CJ watched her go, perplexed.
Just then, another private jet pulled up alongside the Bombardier, a smaller and much older Gulfstream.
Looking out the open door, CJ saw that it had an American flag painted on its side plus the words: UNITED STATES DIPLOMATIC SERVICE.
Two men in suits emerged from the Gulfstream and walked over to the Bombardier.
The taller and older of the two—he wore a perfect grey suit, had perfect silver hair, a perfect tennis tan and perfect teeth—swept into the jet as if he owned it. He smiled broadly at everyone, the practised smile of a professional politician.
‘So sorry to keep you waitin’, folks,’ he said with a distinctly Texan drawl. CJ noticed he was wearing expensive cowboy boots. ‘I’m Kirk Syme, US Ambassador to China. Just flew down from Beijing. Got caught on the phone to the President. You know how it is when the boss is on the line. You gotta take the call.’ He indicated his offsider. ‘This is Greg Johnson, my chief aide from the embassy in Beijing.’
Johnson was a younger and more compact version of Syme: about forty, with close-cropped salt-and-pepper hair and sharp dark eyes. He carried himself in an odd way, CJ thought, tensed, hunched, like an athlete who seemed uncomfortable wearing a suit. He did not, she saw, wear cowboy boots like his boss, just regular brogues.
With everyone present and accounted for, the Bombardier’s airstairs folded up and the plane taxied down the runway.
CJ still felt a little unnerved sitting inside the blacked-out plane. It was claustrophobic and, well, kind of weird. It was a very trusting thing to do, to allow yourself to be flown to an unknown destination. But then, she told herself, she was travelling with some serious VIPs—the US Ambassador to China and two high-profile New York Times journalists—and they seemed perfectly fine with the arrangement.
The Bombardier took off, heading to God-only-knew-where.

3
The Bombardier flew for about two hours.
We could be anywhere in southeast Asia , CJ thought. Thanks to the blacked-out windows, she didn’t know if they had flown in a straight line or in circles.
The Chinese were very keen to keep the location of their new zoo secret.

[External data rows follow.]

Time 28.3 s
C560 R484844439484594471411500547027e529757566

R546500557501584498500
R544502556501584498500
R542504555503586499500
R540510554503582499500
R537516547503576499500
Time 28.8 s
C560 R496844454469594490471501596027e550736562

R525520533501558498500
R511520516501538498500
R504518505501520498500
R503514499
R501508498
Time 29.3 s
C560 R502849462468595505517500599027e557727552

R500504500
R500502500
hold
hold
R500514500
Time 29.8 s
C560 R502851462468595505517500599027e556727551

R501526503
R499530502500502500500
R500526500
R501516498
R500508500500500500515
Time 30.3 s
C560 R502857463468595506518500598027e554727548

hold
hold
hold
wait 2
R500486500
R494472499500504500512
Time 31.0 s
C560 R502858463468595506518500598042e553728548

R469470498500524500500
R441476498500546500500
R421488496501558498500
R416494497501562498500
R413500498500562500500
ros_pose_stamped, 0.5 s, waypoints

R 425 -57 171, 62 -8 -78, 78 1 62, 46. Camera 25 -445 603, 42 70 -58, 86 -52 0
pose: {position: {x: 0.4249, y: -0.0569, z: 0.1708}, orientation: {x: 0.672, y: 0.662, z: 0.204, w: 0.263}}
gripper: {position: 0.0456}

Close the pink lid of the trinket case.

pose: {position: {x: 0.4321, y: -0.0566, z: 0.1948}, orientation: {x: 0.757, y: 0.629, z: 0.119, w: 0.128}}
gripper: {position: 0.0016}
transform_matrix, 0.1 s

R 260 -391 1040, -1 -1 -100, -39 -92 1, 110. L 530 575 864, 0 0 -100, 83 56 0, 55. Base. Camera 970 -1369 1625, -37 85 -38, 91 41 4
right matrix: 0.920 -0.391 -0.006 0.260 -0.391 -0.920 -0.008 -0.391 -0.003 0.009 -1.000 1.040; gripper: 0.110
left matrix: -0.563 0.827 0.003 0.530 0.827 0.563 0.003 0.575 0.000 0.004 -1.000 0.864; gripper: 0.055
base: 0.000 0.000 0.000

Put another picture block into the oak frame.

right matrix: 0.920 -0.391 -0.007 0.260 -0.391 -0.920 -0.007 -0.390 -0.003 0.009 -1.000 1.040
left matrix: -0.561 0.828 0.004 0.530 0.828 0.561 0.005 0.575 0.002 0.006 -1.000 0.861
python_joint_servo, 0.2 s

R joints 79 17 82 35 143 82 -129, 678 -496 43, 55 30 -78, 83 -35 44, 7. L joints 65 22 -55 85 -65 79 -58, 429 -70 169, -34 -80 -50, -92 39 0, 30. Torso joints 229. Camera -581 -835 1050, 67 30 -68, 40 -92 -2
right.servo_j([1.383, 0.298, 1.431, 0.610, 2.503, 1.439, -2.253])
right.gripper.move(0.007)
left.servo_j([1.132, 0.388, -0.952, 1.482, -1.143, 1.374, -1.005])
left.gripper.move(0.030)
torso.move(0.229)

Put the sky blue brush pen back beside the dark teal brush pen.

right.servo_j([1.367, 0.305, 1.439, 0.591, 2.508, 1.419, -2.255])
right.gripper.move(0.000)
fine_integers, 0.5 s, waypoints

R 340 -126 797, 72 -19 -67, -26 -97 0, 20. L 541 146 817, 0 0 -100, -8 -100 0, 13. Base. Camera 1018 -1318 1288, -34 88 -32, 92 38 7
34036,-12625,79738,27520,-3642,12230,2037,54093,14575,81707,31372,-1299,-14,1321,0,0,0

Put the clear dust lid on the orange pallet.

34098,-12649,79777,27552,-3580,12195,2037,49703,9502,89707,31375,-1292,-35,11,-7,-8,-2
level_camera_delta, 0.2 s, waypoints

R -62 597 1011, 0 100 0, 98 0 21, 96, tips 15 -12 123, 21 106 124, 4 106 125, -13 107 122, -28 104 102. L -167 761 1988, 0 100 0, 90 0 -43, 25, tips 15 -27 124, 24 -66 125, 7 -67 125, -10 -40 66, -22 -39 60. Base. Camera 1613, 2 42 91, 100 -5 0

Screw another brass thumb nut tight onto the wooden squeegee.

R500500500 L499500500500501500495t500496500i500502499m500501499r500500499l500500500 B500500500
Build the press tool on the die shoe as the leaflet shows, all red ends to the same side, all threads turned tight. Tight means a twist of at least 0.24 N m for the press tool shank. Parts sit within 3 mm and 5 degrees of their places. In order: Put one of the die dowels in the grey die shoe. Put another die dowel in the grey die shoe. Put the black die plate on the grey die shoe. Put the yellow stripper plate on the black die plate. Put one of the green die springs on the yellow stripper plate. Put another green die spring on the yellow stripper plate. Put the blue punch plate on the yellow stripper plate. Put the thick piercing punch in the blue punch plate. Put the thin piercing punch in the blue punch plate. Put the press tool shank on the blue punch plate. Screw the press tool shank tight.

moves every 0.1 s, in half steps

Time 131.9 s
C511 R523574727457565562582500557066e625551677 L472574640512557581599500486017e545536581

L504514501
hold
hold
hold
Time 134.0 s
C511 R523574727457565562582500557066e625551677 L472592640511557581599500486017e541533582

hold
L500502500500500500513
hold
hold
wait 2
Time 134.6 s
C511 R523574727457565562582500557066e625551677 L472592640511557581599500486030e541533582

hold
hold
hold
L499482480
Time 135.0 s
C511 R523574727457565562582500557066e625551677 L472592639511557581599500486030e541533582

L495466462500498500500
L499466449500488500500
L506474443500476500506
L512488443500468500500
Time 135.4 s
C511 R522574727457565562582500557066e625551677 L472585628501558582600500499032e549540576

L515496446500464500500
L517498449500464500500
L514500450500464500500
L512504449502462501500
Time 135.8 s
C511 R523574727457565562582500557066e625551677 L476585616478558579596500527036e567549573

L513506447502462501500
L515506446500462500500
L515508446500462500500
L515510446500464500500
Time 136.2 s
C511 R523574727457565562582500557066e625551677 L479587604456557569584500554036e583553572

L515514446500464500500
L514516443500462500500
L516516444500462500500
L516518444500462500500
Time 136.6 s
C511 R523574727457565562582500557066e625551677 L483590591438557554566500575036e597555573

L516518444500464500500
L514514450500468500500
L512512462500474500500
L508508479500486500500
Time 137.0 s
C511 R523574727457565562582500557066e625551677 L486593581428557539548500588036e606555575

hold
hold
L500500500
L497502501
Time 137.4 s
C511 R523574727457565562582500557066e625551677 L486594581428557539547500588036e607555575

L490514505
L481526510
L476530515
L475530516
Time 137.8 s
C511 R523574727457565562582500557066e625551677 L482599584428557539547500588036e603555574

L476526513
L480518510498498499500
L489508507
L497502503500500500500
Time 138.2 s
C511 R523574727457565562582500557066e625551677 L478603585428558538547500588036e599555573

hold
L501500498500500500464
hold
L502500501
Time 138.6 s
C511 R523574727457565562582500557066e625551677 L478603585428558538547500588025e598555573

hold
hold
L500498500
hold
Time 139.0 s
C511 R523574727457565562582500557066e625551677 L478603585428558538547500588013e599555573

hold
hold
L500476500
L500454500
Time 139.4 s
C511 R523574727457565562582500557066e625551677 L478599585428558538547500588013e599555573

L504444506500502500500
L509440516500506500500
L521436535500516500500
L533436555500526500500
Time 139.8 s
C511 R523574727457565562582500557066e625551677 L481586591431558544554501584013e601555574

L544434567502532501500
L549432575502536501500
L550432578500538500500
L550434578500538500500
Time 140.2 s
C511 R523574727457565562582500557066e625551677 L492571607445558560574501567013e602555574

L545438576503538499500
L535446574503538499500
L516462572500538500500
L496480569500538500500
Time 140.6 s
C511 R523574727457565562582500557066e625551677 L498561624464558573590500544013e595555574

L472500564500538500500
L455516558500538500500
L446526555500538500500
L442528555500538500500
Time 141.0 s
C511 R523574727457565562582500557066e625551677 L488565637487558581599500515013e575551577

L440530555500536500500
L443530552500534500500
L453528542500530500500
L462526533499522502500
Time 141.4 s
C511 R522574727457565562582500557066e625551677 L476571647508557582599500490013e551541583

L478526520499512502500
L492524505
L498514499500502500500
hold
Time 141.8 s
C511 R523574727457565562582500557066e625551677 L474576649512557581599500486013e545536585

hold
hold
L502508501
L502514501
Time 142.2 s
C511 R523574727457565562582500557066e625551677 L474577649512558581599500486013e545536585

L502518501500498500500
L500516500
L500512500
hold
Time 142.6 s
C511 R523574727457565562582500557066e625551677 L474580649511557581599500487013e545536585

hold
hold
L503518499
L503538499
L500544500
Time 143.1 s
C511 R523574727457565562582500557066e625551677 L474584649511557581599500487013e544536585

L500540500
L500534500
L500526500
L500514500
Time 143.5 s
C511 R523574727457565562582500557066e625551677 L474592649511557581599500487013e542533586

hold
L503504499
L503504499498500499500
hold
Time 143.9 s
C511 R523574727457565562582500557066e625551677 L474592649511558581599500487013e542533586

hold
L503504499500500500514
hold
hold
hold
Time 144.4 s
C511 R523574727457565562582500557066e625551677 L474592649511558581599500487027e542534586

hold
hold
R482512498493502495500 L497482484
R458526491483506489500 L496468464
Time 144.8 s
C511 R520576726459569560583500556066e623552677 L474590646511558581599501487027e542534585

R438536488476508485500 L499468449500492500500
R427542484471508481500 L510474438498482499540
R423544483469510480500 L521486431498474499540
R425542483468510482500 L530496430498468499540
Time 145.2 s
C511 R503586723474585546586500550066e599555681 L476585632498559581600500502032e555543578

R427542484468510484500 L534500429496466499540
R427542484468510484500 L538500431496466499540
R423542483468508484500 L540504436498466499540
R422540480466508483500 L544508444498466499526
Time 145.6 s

When it finally landed, the Bombardier taxied for a few minutes before coming to a halt at an airbridge. The six American guests disembarked to find themselves standing inside a brand-new airport terminal. The walls and floors gleamed. None of the many shops was open but they looked ready to go. The entire terminal, built to handle the movement of thousands of people, was eerily empty.
High floor-to-ceiling windows revealed the landscape outside: spectacular mountains and moss-covered limestone buttes.
‘Ah-ha, we are still in southern China,’ Seymour Wolfe said. ‘If I were to hazard a guess, I’d say we are in the north of Guangdong province.’
Na nodded and smiled.
As she guided them all through the empty airport, Wolfe said, ‘This area is famous for these incredible landforms. Towering pinnacles and mossy buttes. There’s a well-known crater out here not unlike Meteor Crater in Arizona: it’s not as big as Meteor Crater, but it’s beautiful, perfectly circular, and over the eons it has filled with water, so it’s called Crater Lake.’